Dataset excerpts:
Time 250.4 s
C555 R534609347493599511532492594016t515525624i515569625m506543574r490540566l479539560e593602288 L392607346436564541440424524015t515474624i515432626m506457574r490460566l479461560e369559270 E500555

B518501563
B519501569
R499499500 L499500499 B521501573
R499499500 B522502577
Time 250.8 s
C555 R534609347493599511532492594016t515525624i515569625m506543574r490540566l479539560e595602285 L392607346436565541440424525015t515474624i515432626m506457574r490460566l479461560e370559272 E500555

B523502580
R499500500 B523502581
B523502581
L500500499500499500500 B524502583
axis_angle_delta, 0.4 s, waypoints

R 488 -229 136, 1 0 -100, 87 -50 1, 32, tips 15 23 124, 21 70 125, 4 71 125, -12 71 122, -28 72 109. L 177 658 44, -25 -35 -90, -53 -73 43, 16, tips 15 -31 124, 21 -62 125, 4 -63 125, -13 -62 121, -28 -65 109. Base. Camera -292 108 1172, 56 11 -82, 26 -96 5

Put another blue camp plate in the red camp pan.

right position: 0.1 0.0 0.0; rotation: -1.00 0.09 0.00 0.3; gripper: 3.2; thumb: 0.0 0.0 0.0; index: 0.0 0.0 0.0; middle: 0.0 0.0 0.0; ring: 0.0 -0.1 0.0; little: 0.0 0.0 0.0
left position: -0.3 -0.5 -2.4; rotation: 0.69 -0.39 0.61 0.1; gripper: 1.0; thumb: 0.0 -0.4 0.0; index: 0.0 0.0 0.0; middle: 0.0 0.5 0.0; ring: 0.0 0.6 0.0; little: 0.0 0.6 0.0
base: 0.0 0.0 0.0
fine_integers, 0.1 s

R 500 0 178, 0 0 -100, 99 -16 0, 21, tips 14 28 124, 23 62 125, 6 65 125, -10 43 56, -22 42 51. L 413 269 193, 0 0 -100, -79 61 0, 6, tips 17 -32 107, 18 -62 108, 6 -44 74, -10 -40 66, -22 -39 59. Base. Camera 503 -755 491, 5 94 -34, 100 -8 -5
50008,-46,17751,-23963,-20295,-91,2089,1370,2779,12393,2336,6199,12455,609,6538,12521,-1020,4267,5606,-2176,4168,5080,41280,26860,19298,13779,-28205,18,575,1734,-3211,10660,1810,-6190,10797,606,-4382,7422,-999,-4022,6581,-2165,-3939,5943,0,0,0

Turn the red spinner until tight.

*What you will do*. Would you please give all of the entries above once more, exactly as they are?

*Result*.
Time 250.4 s
C555 R534609347493599511532492594016t515525624i515569625m506543574r490540566l479539560e593602288 L392607346436564541440424524015t515474624i515432626m506457574r490460566l479461560e369559270 E500555

B518501563
B519501569
R499499500 L499500499 B521501573
R499499500 B522502577
Time 250.8 s
C555 R534609347493599511532492594016t515525624i515569625m506543574r490540566l479539560e595602285 L392607346436565541440424525015t515474624i515432626m506457574r490460566l479461560e370559272 E500555

B523502580
R499500500 B523502581
B523502581
L500500499500499500500 B524502583
axis_angle_delta, 0.4 s, waypoints

R 488 -229 136, 1 0 -100, 87 -50 1, 32, tips 15 23 124, 21 70 125, 4 71 125, -12 71 122, -28 72 109. L 177 658 44, -25 -35 -90, -53 -73 43, 16, tips 15 -31 124, 21 -62 125, 4 -63 125, -13 -62 121, -28 -65 109. Base. Camera -292 108 1172, 56 11 -82, 26 -96 5

Put another blue camp plate in the red camp pan.

right position: 0.1 0.0 0.0; rotation: -1.00 0.09 0.00 0.3; gripper: 3.2; thumb: 0.0 0.0 0.0; index: 0.0 0.0 0.0; middle: 0.0 0.0 0.0; ring: 0.0 -0.1 0.0; little: 0.0 0.0 0.0
left position: -0.3 -0.5 -2.4; rotation: 0.69 -0.39 0.61 0.1; gripper: 1.0; thumb: 0.0 -0.4 0.0; index: 0.0 0.0 0.0; middle: 0.0 0.5 0.0; ring: 0.0 0.6 0.0; little: 0.0 0.6 0.0
base: 0.0 0.0 0.0
fine_integers, 0.1 s

R 500 0 178, 0 0 -100, 99 -16 0, 21, tips 14 28 124, 23 62 125, 6 65 125, -10 43 56, -22 42 51. L 413 269 193, 0 0 -100, -79 61 0, 6, tips 17 -32 107, 18 -62 108, 6 -44 74, -10 -40 66, -22 -39 59. Base. Camera 503 -755 491, 5 94 -34, 100 -8 -5
50008,-46,17751,-23963,-20295,-91,2089,1370,2779,12393,2336,6199,12455,609,6538,12521,-1020,4267,5606,-2176,4168,5080,41280,26860,19298,13779,-28205,18,575,1734,-3211,10660,1810,-6190,10797,606,-4382,7422,-999,-4022,6581,-2165,-3939,5943,0,0,0

Turn the red spinner until tight.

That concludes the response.